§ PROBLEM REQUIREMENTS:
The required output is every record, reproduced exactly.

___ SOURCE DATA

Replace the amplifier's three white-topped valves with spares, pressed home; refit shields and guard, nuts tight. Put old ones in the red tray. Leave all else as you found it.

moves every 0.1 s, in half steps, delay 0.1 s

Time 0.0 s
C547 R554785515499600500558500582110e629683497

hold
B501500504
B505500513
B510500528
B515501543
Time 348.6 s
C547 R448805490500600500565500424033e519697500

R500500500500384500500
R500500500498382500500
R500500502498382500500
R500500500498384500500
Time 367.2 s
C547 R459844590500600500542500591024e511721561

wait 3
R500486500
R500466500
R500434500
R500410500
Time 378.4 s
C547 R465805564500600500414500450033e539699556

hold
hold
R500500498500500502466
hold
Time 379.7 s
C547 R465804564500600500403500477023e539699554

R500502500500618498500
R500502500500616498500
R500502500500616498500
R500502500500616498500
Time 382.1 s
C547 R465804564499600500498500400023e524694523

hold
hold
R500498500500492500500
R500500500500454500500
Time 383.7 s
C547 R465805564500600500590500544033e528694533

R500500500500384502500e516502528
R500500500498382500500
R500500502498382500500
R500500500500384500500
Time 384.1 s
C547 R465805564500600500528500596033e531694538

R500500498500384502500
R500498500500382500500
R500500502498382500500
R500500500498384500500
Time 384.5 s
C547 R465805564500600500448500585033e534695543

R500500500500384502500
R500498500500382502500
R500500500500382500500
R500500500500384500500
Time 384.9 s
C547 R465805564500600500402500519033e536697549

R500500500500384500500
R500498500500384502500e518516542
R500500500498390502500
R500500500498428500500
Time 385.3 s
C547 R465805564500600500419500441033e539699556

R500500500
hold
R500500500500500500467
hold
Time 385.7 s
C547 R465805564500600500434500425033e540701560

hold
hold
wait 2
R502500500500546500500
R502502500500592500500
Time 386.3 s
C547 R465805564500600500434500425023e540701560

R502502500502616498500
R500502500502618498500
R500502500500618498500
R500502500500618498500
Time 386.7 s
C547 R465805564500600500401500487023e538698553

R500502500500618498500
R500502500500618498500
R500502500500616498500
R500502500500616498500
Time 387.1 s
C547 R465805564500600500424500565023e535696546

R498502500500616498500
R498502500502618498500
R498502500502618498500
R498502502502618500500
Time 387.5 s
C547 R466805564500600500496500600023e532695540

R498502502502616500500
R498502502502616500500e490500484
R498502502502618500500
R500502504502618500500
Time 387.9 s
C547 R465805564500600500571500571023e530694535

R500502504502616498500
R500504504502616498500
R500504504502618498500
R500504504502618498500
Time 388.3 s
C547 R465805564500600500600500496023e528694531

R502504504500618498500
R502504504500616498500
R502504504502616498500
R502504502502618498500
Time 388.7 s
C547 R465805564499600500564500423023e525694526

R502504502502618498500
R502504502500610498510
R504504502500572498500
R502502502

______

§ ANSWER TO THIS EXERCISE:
Replace the amplifier's three white-topped valves with spares, pressed home; refit shields and guard, nuts tight. Put old ones in the red tray. Leave all else as you found it.

moves every 0.1 s, in half steps, delay 0.1 s

Time 0.0 s
C547 R554785515499600500558500582110e629683497

hold
B501500504
B505500513
B510500528
B515501543
Time 348.6 s
C547 R448805490500600500565500424033e519697500

R500500500500384500500
R500500500498382500500
R500500502498382500500
R500500500498384500500
Time 367.2 s
C547 R459844590500600500542500591024e511721561

wait 3
R500486500
R500466500
R500434500
R500410500
Time 378.4 s
C547 R465805564500600500414500450033e539699556

hold
hold
R500500498500500502466
hold
Time 379.7 s
C547 R465804564500600500403500477023e539699554

R500502500500618498500
R500502500500616498500
R500502500500616498500
R500502500500616498500
Time 382.1 s
C547 R465804564499600500498500400023e524694523

hold
hold
R500498500500492500500
R500500500500454500500
Time 383.7 s
C547 R465805564500600500590500544033e528694533

R500500500500384502500e516502528
R500500500498382500500
R500500502498382500500
R500500500500384500500
Time 384.1 s
C547 R465805564500600500528500596033e531694538

R500500498500384502500
R500498500500382500500
R500500502498382500500
R500500500498384500500
Time 384.5 s
C547 R465805564500600500448500585033e534695543

R500500500500384502500
R500498500500382502500
R500500500500382500500
R500500500500384500500
Time 384.9 s
C547 R465805564500600500402500519033e536697549

R500500500500384500500
R500498500500384502500e518516542
R500500500498390502500
R500500500498428500500
Time 385.3 s
C547 R465805564500600500419500441033e539699556

R500500500
hold
R500500500500500500467
hold
Time 385.7 s
C547 R465805564500600500434500425033e540701560

hold
hold
wait 2
R502500500500546500500
R502502500500592500500
Time 386.3 s
C547 R465805564500600500434500425023e540701560

R502502500502616498500
R500502500502618498500
R500502500500618498500
R500502500500618498500
Time 386.7 s
C547 R465805564500600500401500487023e538698553

R500502500500618498500
R500502500500618498500
R500502500500616498500
R500502500500616498500
Time 387.1 s
C547 R465805564500600500424500565023e535696546

R498502500500616498500
R498502500502618498500
R498502500502618498500
R498502502502618500500
Time 387.5 s
C547 R466805564500600500496500600023e532695540

R498502502502616500500
R498502502502616500500e490500484
R498502502502618500500
R500502504502618500500
Time 387.9 s
C547 R465805564500600500571500571023e530694535

R500502504502616498500
R500504504502616498500
R500504504502618498500
R500504504502618498500
Time 388.3 s
C547 R465805564500600500600500496023e528694531

R502504504500618498500
R502504504500616498500
R502504504502616498500
R502504502502618498500
Time 388.7 s
C547 R465805564499600500564500423023e525694526

R502504502502618498500
R502504502500610498510
R504504502500572498500
R502502502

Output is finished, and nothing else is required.